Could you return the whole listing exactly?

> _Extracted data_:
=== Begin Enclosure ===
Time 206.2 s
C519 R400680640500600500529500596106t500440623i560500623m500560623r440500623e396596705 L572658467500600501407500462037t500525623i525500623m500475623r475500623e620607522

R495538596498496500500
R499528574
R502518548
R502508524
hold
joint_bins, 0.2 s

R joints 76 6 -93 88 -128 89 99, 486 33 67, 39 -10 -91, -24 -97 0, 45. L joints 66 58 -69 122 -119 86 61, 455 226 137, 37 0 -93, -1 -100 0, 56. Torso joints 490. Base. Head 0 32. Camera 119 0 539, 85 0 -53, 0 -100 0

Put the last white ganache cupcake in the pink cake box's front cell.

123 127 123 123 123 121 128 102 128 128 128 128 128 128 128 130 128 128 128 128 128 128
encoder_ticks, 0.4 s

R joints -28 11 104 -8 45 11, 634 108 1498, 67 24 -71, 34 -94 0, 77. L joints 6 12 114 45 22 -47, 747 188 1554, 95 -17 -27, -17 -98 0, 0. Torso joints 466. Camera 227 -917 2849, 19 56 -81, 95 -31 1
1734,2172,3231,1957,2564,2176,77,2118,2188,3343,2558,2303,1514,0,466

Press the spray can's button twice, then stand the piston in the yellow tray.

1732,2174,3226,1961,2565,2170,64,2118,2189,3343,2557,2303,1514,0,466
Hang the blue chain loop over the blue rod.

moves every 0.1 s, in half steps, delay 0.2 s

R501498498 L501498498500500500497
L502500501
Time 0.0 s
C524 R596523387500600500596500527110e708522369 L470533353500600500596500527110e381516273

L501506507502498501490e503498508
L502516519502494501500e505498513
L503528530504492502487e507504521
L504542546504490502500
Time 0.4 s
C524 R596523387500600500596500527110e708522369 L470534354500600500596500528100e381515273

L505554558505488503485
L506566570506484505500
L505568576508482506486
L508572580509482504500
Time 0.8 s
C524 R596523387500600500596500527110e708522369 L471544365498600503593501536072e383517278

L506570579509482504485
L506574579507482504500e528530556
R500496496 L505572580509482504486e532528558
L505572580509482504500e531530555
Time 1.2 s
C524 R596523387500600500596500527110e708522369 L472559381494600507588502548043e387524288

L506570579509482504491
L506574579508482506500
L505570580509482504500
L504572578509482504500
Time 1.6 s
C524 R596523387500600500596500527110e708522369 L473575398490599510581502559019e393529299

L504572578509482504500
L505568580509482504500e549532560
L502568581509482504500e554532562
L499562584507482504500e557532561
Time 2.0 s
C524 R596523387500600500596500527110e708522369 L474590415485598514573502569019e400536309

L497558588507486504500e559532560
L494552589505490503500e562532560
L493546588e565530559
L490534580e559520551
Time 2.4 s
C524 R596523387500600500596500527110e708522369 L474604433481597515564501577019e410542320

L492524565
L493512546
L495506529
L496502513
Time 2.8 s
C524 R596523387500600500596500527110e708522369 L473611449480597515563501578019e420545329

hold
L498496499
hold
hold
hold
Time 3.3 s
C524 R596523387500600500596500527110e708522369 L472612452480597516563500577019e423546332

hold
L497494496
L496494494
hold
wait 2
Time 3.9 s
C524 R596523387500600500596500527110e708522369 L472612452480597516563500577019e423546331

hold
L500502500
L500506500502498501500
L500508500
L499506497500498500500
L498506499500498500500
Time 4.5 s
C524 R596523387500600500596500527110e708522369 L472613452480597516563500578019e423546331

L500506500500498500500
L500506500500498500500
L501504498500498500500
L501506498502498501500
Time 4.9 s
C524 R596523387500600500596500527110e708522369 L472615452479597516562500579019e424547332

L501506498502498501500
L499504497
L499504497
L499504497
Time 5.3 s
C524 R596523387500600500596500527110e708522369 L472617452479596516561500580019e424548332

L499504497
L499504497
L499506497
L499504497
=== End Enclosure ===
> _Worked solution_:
Time 206.2 s
C519 R400680640500600500529500596106t500440623i560500623m500560623r440500623e396596705 L572658467500600501407500462037t500525623i525500623m500475623r475500623e620607522

R495538596498496500500
R499528574
R502518548
R502508524
hold
joint_bins, 0.2 s

R joints 76 6 -93 88 -128 89 99, 486 33 67, 39 -10 -91, -24 -97 0, 45. L joints 66 58 -69 122 -119 86 61, 455 226 137, 37 0 -93, -1 -100 0, 56. Torso joints 490. Base. Head 0 32. Camera 119 0 539, 85 0 -53, 0 -100 0

Put the last white ganache cupcake in the pink cake box's front cell.

123 127 123 123 123 121 128 102 128 128 128 128 128 128 128 130 128 128 128 128 128 128
encoder_ticks, 0.4 s

R joints -28 11 104 -8 45 11, 634 108 1498, 67 24 -71, 34 -94 0, 77. L joints 6 12 114 45 22 -47, 747 188 1554, 95 -17 -27, -17 -98 0, 0. Torso joints 466. Camera 227 -917 2849, 19 56 -81, 95 -31 1
1734,2172,3231,1957,2564,2176,77,2118,2188,3343,2558,2303,1514,0,466

Press the spray can's button twice, then stand the piston in the yellow tray.

1732,2174,3226,1961,2565,2170,64,2118,2189,3343,2557,2303,1514,0,466
Hang the blue chain loop over the blue rod.

moves every 0.1 s, in half steps, delay 0.2 s

R501498498 L501498498500500500497
L502500501
Time 0.0 s
C524 R596523387500600500596500527110e708522369 L470533353500600500596500527110e381516273

L501506507502498501490e503498508
L502516519502494501500e505498513
L503528530504492502487e507504521
L504542546504490502500
Time 0.4 s
C524 R596523387500600500596500527110e708522369 L470534354500600500596500528100e381515273

L505554558505488503485
L506566570506484505500
L505568576508482506486
L508572580509482504500
Time 0.8 s
C524 R596523387500600500596500527110e708522369 L471544365498600503593501536072e383517278

L506570579509482504485
L506574579507482504500e528530556
R500496496 L505572580509482504486e532528558
L505572580509482504500e531530555
Time 1.2 s
C524 R596523387500600500596500527110e708522369 L472559381494600507588502548043e387524288

L506570579509482504491
L506574579508482506500
L505570580509482504500
L504572578509482504500
Time 1.6 s
C524 R596523387500600500596500527110e708522369 L473575398490599510581502559019e393529299

L504572578509482504500
L505568580509482504500e549532560
L502568581509482504500e554532562
L499562584507482504500e557532561
Time 2.0 s
C524 R596523387500600500596500527110e708522369 L474590415485598514573502569019e400536309

L497558588507486504500e559532560
L494552589505490503500e562532560
L493546588e565530559
L490534580e559520551
Time 2.4 s
C524 R596523387500600500596500527110e708522369 L474604433481597515564501577019e410542320

L492524565
L493512546
L495506529
L496502513
Time 2.8 s
C524 R596523387500600500596500527110e708522369 L473611449480597515563501578019e420545329

hold
L498496499
hold
hold
hold
Time 3.3 s
C524 R596523387500600500596500527110e708522369 L472612452480597516563500577019e423546332

hold
L497494496
L496494494
hold
wait 2
Time 3.9 s
C524 R596523387500600500596500527110e708522369 L472612452480597516563500577019e423546331

hold
L500502500
L500506500502498501500
L500508500
L499506497500498500500
L498506499500498500500
Time 4.5 s
C524 R596523387500600500596500527110e708522369 L472613452480597516563500578019e423546331

L500506500500498500500
L500506500500498500500
L501504498500498500500
L501506498502498501500
Time 4.9 s
C524 R596523387500600500596500527110e708522369 L472615452479597516562500579019e424547332

L501506498502498501500
L499504497
L499504497
L499504497
Time 5.3 s
C524 R596523387500600500596500527110e708522369 L472617452479596516561500580019e424548332

L499504497
L499504497
L499506497
L499504497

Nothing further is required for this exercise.